La fina línea verde.
Por Carlos Pissolito.
Una realidad
Diversos reportes periodísticas, muchos de ellos basados los informes
anuales de la Oficina de las Naciones Unidas contra la Droga y el Delito
(UNODC), nos alertan de que nuestro país, la República Argentina, estaría entre
los que tienen la mayor proporción del mundo entero de personas que admiten el
consumo de cocaína.
Por supuesto que hay otros indicadores como quiénes son los mayores
productores de cocaína a nivel mundial, lo que no es sencillo de determinar. Por
el contrario, la cantidad decomisada es un indicador mucho más verificable. Colombia,
por ejemplo, quien es considerado, a la vez el 1er productor mundial, está al
tope de la lista con unas 254 toneladas de cocaína, lo que representa el 35% de
todo lo decomisado a nivel mundial. Argentina por su parte ocupa el 12do lugar
en la tabla de decomiso, con solo unas 15 toneladas. Un dato que no es sencillo
de interpretar. Ya que la relativamente baja cantidad de droga decomisada puede
ser atribuida, tanto a su condición de país no productor de esta sustancia -lo
cual también está en discusión- o a la
ineficiencia de nuestras agencias gubernamentales.
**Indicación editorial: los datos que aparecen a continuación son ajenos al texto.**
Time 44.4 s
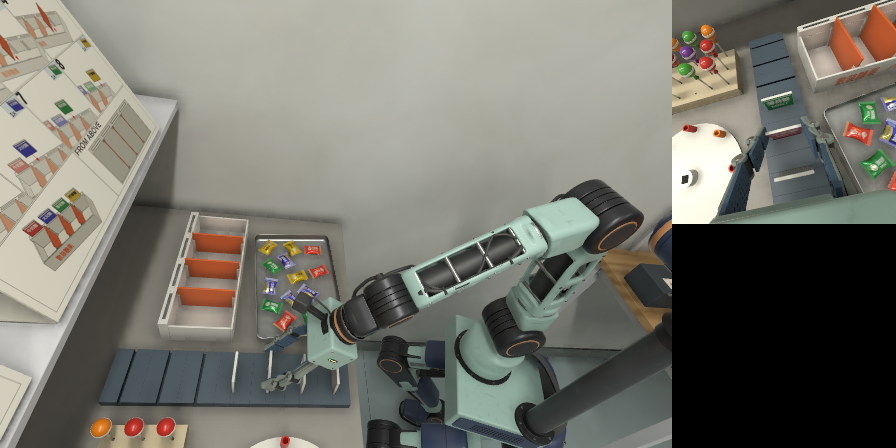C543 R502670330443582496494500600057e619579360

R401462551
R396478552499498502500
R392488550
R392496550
De todos modos lo que no puede negarse son dos factores determinantes. El
primero, es que nuestro país vine creciendo, especialmente durante la presente
década, en todos los indicadores
relacionados con el tráfico de drogas. El segundo, es que este crecimiento está
relacionado con dos factores fundamentales. A saber: una creciente presencia en
nuestro territorio de organizaciones del crimen organizado -tanto locales como
extranjeras- vinculadas con el tráfico
de drogas, de armas y de personas; y una
notoria incapacidad del Estado por siquiera contener este avance, ya sea en sus
orígenes, en su desarrollo o en sus consecuencias.
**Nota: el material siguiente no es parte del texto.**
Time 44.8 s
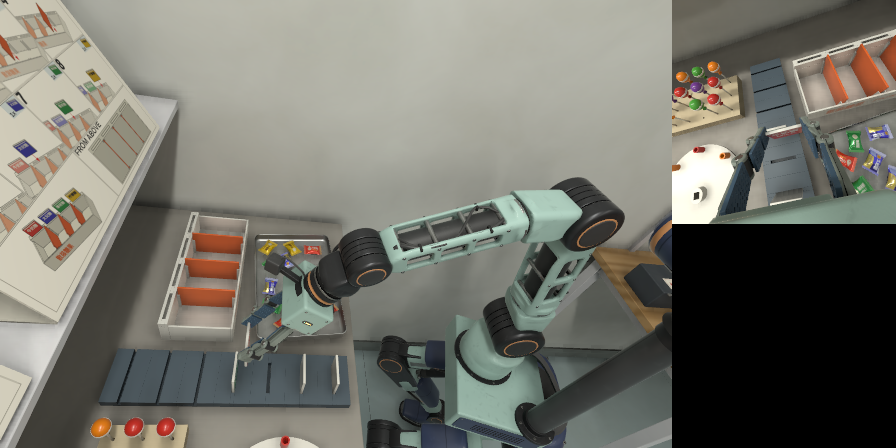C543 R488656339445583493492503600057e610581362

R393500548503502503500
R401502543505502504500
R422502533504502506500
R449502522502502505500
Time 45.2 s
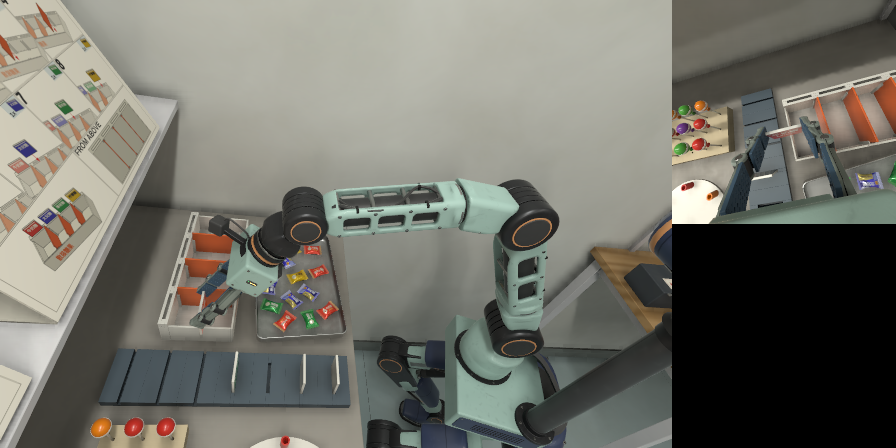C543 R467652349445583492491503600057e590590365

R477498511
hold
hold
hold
Ante esta innegable realidad hay dos posturas antagónicas, pero
igualmente erróneas. Una que sostiene que no estamos tan mal, que lo que aquí
sucede no es más que el reflejo de lo que sucede a nivel global. Esta es la
postura oficial. Una que no tiene por objetivo luchar contra el narcotráfico,
siquiera contenerlo. Una que se contenta con solo hacer una suerte de "control
de daños" sobre sus efectos más visibles. La otra postura, la tremendista,
asegura que no hay salvación y que estamos a un paso de ser México. Que es
inútil tratar de luchar contra un monstruo como el narcotráfico.
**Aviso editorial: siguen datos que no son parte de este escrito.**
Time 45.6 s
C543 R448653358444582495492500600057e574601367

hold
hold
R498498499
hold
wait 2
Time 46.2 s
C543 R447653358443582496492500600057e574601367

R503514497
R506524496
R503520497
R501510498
Creo que ambas posturas están igualmente equivocadas. Una porque es la
simple muestra de una negligencia criminal. La otra, porque niega toda esperanza
y se rinde antes de luchar.
Ante ambos extremos me atrevo a proponer otra postura distinta. Una
superadora de los errores que contienen ambas y que nos permita enfrentar al "enemigo"
que se nos presenta. Aunque, como explicaré más adelante, no podamos designarlo
de esta forma.
El Estado como
objetivo.
Lo que está aquí en juego es, no nada más nada menos, que la
supervivencia del Estado. En su rol vital de ser el dueño de la violencia y de ser
el último garante de los derechos y libertades de sus gobernados.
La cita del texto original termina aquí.